Обыск закончился, особняк отходит в ведение какого-то комитета. Куда теперь? В отцовском доме на Николаевской набережной устроили казарму, Клипатскую уплотнили, да и дети болеют. Пойти в совдеп на службу? Писчебумажной барышней, в коммуну? Нет уж, пусть лучше Зотов в одиночку пользует, сам сказал, поживешь пока у меня, а там видно будет. Благодетель, мать его. Слава богу, ушел в ночное, хоть не будет приставать со своей любовью.
Варвара выпила еще спирту, попробовав воду, скатала чулки и, усевшись на стул, потихоньку опустила ноги в таз – чем горячей, тем лучше. Хотя, конечно, ничего хорошего тут нет, задержка уже недели три. Зотов постарался, устроил себе медовый месяц. Страшный человек, нет для него ни божеских, ни людских законов. Только маски меняет. Все в нем обманное, ненастоящее, не иначе черту душу продал, того ведь недаром называют отцом лжи. Варваре вдруг захотелось увидеть Зотова на дыбе, посмотреть, как он будет корчиться от боли, исходить животной мукой, разрывая в крике чувственный, красиво очерченный рот. Вот уж где не до притворства! А то придет со службы – улыбается, ласковый такой, говорит, Багрицкого твоего скоро выпустят и пусть катится ко всем чертям, он тебе не пара. Только глаза пустые, снулые глаза, да и сам весь какой-то фальшивый, будто неудавшийся актеришка в провинциальном балагане. Не живет – играет, привык.

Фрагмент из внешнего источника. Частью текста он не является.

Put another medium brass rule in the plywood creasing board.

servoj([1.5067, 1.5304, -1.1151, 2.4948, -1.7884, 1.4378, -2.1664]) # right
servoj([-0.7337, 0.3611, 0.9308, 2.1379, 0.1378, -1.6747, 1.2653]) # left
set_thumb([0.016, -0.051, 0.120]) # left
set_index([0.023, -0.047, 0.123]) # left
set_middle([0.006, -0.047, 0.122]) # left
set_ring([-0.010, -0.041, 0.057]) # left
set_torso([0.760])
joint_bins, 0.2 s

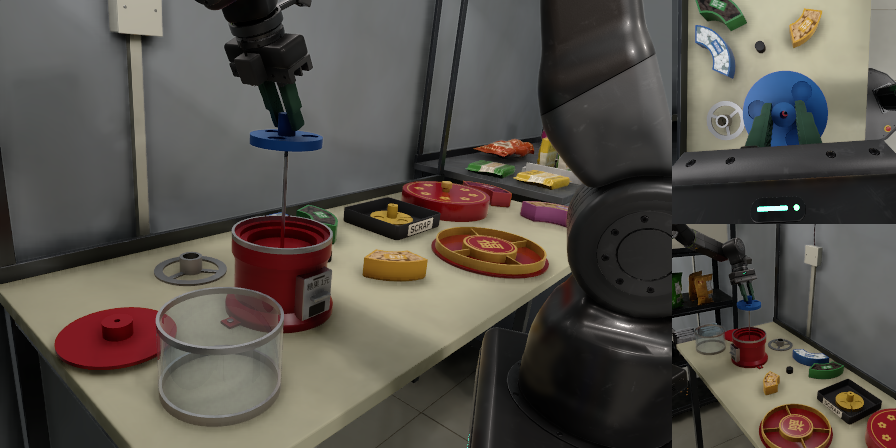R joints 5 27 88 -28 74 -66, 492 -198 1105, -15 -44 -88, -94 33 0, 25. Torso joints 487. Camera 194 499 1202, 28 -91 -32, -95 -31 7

Впрочем, Зотов и не скрывал, что когда-то хаживал по сцене.
– Качалов – дерьмо, Юрьев – бездарность, Книппер-Чехова – дешевая потаскушка, и двух целковых не дам! – Он любил поговорить о театральном бомонде, и глаза его загорались горячечным блеском. – Вот кто гениален, так это Мамонт Дальский, великий трагик, он еще Федьку Шаляпина жизни учил, наставлял уму-разуму. Красавец, игрок, дикий темперамент, но хитер и опасен, аки скимен. Сейчас в Москве, анархистами верховодит, тысячи боевиков у него под началом. А Федя все поет про блоху, гонорар берет яйцами, мукой, маслицем. Тьфу! Нет, настоящий, способный на поступок человек все возьмет сам.
«Все ложь, пустые слова. – Варвара потянулась к бутылке, налила, проглотила спирт одним духом, сунула в рот осколок сахару. – И Геся стала на него похожа, те же обещания – не волнуйся, милая, мужа твоего скоро выпустят, а ты давай-ка иди сюда, будь попокладистей. Багрицкого-то и братом уже не зовет, сука. Почернела вся, высохла, только глазищами сверкает».